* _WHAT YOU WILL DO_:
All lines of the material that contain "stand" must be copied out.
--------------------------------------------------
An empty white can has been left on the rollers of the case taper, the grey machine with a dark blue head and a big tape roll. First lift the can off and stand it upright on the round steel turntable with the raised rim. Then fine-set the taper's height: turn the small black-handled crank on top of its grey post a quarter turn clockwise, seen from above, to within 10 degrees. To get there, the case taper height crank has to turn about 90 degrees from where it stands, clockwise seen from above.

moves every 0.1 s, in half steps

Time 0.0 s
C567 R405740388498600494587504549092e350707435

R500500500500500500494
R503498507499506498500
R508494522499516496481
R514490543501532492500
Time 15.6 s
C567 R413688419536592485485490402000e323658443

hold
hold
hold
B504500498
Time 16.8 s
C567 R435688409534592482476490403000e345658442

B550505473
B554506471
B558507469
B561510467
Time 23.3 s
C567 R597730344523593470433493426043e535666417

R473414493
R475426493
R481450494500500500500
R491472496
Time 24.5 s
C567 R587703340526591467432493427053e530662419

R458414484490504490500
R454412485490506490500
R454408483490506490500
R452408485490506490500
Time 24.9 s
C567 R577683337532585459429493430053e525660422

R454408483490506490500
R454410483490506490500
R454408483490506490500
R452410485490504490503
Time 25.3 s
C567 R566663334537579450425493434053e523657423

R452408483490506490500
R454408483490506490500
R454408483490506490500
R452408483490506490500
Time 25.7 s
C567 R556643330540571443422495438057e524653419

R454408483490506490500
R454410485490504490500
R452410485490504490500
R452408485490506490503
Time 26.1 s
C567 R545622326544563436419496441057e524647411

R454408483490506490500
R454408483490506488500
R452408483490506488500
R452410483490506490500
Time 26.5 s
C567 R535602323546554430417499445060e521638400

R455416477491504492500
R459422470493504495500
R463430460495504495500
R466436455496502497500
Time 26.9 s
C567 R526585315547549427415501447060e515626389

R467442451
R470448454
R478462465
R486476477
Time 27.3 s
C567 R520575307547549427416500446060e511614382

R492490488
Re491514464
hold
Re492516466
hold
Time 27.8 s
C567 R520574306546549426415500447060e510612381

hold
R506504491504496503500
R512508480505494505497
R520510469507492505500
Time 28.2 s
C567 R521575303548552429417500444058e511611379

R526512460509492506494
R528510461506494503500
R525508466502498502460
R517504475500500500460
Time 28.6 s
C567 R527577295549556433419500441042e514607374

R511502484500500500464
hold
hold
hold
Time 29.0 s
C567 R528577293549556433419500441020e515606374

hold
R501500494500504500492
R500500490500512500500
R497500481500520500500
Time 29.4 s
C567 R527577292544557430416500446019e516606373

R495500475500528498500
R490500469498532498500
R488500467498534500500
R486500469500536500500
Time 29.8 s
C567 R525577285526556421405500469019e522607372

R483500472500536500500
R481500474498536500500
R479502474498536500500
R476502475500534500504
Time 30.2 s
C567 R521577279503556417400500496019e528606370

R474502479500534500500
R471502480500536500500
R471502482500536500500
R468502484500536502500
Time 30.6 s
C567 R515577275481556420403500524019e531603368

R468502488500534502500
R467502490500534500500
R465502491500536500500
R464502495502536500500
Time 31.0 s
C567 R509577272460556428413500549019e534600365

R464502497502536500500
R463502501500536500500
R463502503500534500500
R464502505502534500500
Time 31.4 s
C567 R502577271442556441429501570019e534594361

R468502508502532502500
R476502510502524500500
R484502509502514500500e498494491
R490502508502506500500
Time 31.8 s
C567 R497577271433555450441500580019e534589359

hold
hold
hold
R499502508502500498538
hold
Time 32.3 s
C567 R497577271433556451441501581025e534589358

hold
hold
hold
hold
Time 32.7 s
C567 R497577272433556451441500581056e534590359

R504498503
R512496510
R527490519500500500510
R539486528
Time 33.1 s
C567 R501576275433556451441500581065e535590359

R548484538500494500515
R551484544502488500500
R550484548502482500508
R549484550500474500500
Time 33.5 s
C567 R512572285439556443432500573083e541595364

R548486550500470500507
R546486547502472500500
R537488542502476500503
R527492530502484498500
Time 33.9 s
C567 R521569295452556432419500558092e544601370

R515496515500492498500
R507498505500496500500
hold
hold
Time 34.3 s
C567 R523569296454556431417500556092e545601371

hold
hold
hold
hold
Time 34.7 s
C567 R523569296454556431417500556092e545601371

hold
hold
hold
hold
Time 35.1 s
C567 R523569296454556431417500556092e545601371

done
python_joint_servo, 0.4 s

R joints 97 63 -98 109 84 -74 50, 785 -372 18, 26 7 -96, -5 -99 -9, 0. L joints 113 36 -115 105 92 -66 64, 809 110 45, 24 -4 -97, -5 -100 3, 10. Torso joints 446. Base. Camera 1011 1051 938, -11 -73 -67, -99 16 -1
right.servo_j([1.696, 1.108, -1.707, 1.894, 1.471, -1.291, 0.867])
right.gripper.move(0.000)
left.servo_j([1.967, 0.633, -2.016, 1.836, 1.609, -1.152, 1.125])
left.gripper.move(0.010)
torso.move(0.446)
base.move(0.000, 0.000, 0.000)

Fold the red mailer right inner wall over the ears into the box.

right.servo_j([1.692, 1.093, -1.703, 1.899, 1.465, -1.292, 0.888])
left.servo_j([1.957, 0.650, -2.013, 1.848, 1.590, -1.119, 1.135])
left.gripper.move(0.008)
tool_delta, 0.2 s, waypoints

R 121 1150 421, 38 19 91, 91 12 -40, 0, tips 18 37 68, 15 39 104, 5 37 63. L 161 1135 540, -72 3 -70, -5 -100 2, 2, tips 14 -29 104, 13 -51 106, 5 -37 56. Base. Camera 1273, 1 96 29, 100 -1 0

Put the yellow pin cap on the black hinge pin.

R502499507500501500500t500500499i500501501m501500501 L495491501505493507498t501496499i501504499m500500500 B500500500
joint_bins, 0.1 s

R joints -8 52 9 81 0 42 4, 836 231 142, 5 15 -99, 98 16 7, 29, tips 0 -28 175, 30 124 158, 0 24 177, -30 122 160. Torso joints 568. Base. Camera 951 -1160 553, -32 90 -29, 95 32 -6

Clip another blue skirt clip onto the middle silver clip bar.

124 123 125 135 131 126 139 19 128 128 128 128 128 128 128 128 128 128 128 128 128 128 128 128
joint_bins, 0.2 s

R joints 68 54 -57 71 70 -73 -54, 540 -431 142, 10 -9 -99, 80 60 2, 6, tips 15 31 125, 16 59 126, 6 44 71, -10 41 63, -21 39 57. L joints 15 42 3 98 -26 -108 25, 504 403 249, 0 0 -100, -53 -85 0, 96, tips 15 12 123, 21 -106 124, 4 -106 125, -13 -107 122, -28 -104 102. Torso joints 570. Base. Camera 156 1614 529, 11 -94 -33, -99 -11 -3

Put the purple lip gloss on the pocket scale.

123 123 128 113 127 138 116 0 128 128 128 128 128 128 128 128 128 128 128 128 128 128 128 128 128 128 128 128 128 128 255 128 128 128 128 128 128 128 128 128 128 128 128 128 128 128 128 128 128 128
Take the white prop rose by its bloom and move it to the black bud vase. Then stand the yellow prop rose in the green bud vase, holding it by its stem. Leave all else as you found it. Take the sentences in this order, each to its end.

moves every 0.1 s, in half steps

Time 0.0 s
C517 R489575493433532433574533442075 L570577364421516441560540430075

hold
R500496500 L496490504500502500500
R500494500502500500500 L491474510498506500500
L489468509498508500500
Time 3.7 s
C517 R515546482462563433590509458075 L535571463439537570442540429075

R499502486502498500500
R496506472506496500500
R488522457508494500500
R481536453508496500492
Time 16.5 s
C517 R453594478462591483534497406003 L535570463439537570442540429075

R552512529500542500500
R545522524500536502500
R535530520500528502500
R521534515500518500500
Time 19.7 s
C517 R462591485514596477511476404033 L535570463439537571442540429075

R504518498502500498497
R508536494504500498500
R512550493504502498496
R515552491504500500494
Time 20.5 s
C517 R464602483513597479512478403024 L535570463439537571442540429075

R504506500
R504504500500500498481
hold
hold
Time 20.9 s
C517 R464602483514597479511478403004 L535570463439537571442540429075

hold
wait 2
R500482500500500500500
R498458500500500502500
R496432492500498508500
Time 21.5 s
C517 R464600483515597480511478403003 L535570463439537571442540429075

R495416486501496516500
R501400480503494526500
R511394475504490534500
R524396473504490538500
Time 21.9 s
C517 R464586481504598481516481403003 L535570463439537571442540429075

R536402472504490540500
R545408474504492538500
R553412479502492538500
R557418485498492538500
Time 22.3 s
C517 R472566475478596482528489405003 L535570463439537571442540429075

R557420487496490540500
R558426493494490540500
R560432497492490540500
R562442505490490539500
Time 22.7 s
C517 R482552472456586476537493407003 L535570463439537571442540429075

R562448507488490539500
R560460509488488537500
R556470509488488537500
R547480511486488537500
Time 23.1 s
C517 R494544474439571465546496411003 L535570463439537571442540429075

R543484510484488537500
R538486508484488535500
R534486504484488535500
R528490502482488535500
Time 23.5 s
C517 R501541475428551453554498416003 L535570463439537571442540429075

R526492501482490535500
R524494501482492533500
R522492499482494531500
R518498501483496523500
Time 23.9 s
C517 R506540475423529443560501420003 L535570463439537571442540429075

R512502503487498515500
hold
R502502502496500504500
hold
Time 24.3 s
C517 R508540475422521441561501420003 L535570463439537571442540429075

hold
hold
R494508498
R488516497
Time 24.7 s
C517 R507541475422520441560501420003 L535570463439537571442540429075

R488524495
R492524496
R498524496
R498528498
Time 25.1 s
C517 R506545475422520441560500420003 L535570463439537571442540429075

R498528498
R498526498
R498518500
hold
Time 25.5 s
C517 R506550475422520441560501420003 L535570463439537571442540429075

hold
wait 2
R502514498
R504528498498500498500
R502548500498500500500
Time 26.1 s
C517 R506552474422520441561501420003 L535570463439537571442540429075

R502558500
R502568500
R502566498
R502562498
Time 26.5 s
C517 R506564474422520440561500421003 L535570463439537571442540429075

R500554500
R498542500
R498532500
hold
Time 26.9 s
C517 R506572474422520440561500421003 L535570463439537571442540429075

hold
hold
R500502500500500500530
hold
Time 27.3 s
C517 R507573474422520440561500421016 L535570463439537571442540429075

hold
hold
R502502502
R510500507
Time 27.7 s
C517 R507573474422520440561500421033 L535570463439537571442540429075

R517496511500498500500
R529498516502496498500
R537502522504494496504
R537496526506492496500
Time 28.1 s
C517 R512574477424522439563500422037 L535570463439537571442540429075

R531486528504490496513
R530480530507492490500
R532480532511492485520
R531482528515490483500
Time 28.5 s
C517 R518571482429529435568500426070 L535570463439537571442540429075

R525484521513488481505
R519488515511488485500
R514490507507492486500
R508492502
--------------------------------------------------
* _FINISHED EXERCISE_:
An empty white can has been left on the rollers of the case taper, the grey machine with a dark blue head and a big tape roll. First lift the can off and stand it upright on the round steel turntable with the raised rim. Then fine-set the taper's height: turn the small black-handled crank on top of its grey post a quarter turn clockwise, seen from above, to within 10 degrees. To get there, the case taper height crank has to turn about 90 degrees from where it stands, clockwise seen from above.
Take the white prop rose by its bloom and move it to the black bud vase. Then stand the yellow prop rose in the green bud vase, holding it by its stem. Leave all else as you found it. Take the sentences in this order, each to its end.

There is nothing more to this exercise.